“叩、叩、叩。”
病房的门,在这时被轻轻敲响。
靳寒聿猛地转头看向病房门,而周续仿佛早有预料,只淡淡说了声:“进。”
门被推开。
一道清隽修长的身影出现在门口。
来人穿着简洁的白衬衫,下身是合体的黑色长裤,衣着休闲却一丝不苟,透着浓厚的书卷气。
他的眼窝很深,眼尾微微下垂,看人时总带着三分天然的温和与专注,冲淡了单眼皮自带的清冷感,鼻梁挺直,唇形偏薄,颜色是淡淡的绯色。

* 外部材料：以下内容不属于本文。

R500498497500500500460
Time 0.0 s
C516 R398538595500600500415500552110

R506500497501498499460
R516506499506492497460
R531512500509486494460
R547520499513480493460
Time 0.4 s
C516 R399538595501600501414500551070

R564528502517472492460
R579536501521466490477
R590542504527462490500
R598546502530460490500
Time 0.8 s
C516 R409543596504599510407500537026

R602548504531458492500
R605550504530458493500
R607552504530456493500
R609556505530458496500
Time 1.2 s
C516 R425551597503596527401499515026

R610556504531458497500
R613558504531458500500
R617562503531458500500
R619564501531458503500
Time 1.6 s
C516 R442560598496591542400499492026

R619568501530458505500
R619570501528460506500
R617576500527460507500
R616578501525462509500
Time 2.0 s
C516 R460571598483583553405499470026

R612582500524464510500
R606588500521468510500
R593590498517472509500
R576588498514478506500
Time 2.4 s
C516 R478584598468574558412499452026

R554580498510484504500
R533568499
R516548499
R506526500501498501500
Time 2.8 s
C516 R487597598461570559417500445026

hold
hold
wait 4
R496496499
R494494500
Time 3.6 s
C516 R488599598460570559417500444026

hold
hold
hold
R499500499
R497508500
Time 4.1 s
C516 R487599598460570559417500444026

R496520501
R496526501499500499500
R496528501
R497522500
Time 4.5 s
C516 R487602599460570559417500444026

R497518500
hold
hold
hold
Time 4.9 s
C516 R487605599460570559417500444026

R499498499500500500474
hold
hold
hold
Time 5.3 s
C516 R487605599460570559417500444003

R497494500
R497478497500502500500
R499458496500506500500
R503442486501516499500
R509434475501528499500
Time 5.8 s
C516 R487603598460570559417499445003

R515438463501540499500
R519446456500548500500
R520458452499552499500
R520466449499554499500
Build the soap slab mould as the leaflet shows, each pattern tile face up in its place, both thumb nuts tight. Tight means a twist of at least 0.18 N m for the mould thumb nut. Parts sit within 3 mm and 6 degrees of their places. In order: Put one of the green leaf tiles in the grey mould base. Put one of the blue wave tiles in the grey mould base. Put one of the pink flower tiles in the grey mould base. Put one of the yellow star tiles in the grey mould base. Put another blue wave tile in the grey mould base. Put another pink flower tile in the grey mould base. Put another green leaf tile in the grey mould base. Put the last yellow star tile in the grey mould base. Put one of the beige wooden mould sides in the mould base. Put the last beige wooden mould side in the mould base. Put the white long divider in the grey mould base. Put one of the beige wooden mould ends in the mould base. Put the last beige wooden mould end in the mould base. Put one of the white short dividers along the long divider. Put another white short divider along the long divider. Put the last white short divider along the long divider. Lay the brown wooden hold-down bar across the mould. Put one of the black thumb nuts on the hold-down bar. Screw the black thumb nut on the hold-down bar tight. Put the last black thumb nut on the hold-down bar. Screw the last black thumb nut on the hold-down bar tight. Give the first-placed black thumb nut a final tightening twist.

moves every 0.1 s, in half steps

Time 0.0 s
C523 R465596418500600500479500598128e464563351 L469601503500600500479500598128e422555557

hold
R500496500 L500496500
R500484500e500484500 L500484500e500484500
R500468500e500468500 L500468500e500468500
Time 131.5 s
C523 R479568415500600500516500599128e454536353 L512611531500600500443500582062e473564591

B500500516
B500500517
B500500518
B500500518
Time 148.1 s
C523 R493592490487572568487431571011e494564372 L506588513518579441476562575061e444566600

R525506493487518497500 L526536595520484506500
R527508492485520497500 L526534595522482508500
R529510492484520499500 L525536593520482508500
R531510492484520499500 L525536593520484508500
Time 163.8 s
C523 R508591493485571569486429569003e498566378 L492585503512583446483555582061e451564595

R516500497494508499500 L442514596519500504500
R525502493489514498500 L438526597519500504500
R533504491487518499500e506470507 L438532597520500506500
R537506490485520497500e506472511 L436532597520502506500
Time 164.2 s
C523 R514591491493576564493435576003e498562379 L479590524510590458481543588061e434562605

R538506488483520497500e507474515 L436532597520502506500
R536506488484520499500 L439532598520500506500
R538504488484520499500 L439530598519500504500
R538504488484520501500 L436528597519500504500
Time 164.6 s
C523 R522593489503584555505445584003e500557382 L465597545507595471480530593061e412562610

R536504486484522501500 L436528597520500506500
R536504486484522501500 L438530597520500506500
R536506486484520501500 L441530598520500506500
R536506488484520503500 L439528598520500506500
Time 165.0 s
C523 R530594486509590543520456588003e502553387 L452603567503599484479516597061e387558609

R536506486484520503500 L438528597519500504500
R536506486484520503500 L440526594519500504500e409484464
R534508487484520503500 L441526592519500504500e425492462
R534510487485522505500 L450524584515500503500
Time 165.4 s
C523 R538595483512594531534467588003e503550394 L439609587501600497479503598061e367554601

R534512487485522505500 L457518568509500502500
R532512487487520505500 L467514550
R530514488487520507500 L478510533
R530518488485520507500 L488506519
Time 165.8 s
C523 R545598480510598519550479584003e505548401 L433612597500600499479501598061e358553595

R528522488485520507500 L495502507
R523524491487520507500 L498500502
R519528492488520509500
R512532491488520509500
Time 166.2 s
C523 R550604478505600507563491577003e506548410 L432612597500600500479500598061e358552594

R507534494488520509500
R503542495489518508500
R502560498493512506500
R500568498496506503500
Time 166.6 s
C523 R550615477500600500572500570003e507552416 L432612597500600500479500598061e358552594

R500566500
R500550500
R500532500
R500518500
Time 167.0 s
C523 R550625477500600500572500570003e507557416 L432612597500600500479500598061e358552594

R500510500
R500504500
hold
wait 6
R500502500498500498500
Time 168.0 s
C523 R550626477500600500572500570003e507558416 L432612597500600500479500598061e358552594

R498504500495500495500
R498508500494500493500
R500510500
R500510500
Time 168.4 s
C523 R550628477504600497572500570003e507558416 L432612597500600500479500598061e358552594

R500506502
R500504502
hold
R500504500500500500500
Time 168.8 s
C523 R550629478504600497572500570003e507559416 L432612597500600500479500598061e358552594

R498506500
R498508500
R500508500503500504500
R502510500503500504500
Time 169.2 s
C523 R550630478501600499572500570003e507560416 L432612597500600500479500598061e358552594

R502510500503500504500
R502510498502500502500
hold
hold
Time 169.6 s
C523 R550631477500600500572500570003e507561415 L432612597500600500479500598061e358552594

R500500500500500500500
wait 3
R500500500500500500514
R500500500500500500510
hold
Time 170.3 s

沈述的皮肤是冷调的白皙,五官轮廓不如周续深刻冷峻,也不像靳寒聿那样带着张扬的俊美,而是另一种干净清透的俊秀,像精心打磨过的玉石,光泽内敛。
他站在那里,就像一株生长在幽静庭院里的翠竹,清雅,挺拔,带着远离尘嚣的宁静气质。
周续的目光从那些因为沈述出现而瞬间兴奋沸腾的文字上平静掠过,镜片后的眼眸深处波澜不惊,仿佛早已料到此情此景。
沈述的视线在病房内快速扫过,先是落在半靠在床头、脸色依旧有些苍白但眼神锐利的靳寒聿身上,随即转向坐在沙发上面色冷峻的周续。